10 of 12 people found the following review helpful:
5.0 out of 5 stars
One of the best of 2006,
By Kelly Rossiter (Toronto, Ontario Canada) - See all my reviews
This review is from: Lullabies For Little Criminals: A Novel (Paperback)
Heather O'Neill's Lullabies for Little Criminals was one of the best books I read from the 2006 season. It is the story of Baby, a 12 year old girl who lives with her heroin addicted father Jules. They live perilous lives, but Baby doesn't mind because she loves her dad and they are together. When Jules goes into rehab Baby is placed in foster care and her life spirals away from what little protection and stability it had The narrative voice of this twelve year old was completely believable. O'Neill captures the essence of the child teetering on the edge of a very nasty adulthood. The little girl who sits down and plays with dolls after turning tricks is heartbreaking. Baby's relationship with the nerdy kid Xavier in her class is one of the joys of the book. With him she can be a child, have a friend, be openly as smart as she is and feel the stirrings of first love (even though she is already a prostitute).

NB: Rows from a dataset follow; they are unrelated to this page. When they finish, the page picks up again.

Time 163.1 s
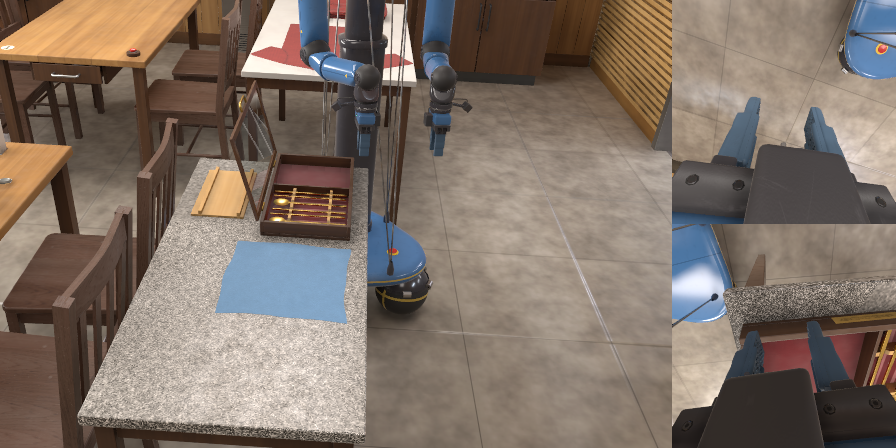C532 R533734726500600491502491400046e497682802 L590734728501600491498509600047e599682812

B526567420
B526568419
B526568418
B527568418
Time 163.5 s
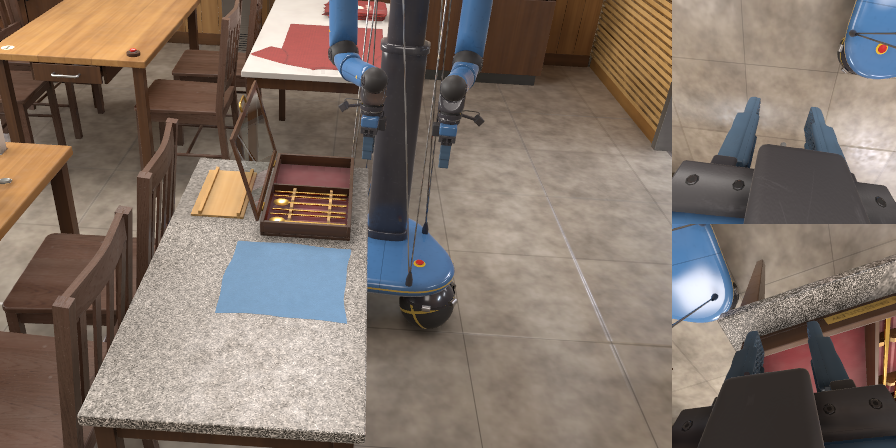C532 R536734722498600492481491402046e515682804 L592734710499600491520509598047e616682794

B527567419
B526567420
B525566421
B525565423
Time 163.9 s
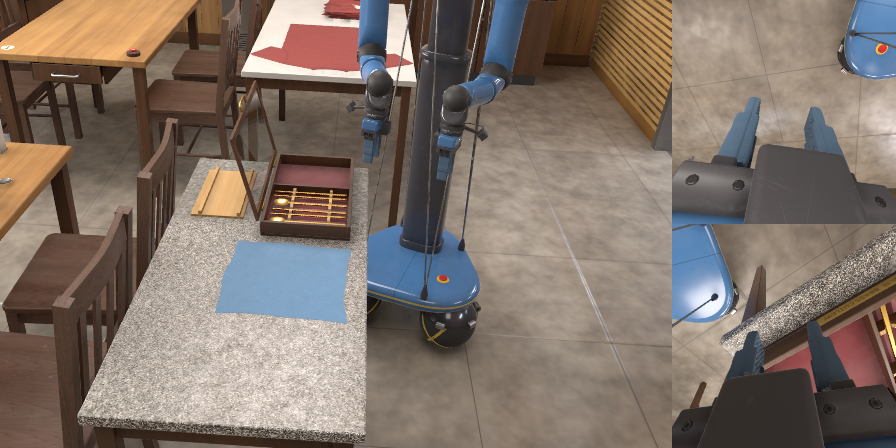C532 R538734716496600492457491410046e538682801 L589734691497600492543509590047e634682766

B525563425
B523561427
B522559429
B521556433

This is a book that you sometimes have to put down and walk away from, but you always come back because the writing is so sharp and clear and the character of Baby is so well drawn that you really care about what happens to her.

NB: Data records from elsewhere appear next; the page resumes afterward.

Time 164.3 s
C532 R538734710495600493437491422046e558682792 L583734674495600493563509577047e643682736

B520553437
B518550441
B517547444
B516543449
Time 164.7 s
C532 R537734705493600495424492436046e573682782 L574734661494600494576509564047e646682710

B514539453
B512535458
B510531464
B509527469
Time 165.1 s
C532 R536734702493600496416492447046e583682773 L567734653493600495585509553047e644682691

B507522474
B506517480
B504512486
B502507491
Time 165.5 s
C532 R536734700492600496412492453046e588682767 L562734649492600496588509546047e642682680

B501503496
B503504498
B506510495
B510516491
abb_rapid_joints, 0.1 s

3 of 3 people found the following review helpful:
3.0 out of 5 stars
well-written but a bit flat,
By
This review is from: Lullabies For Little Criminals: A Novel (Paperback)
[Cross-posted on LibraryThing]
In Lullabies, we follow twelve-year-old Baby as she comes of age in the red light district of Montreal surrounded by drug addicts, pimps, and other neglected children. Her father is a junkie who can't seem to kick his habit and doesn't see the effect it has on his daughter. Her mother died when she was a baby and left a void that Baby constantly tries to fill in completely inappropriate ways. Baby's story is heartbreaking and it's unsettling to read about a twelve-year-old being taken advantage of by pimps and trying to score heroin in a night club. There were times as I was reading that I'd have to remind myself that all of these adult things are being recounted by a child. The story was very well-written and it had moments that were genuinely funny. I enjoyed reading it (as much you can 'enjoy' a book about sad things) but ultimately, it didn't move me as much as I'd thought it would. Despite the subject matter being so heavy and all of these things happening to Baby that would have a big emotional impact on her, they are told in such a matter-of-fact, sort of detached way that it was hard to really connect with it. I also got a sense that the author was holding something back. As Baby gets deeper and deeper into bad situations, you keep expecting the consequences to get worse and something really terrible to happen because in reality, they certainly would for a girl doing the things she does. But O'Neill seems to avoid going too deep. She sets it up, then pulls back. This was my issue with the ending as well. *Minor spoiler alert* The book seemed to be building up towards a dramatic climax, you think things can't possibly get worse for Baby, and then suddenly, she's free and all is well (relatively speaking). The means of her escape is way too convenient and the whole thing felt like a cop-out. *End spoiler* Maybe O'Neill didn't want to drag readers through all that muck and leave them without hope at the end but I think that could have been managed in a way that would have stayed true to the rest of the story.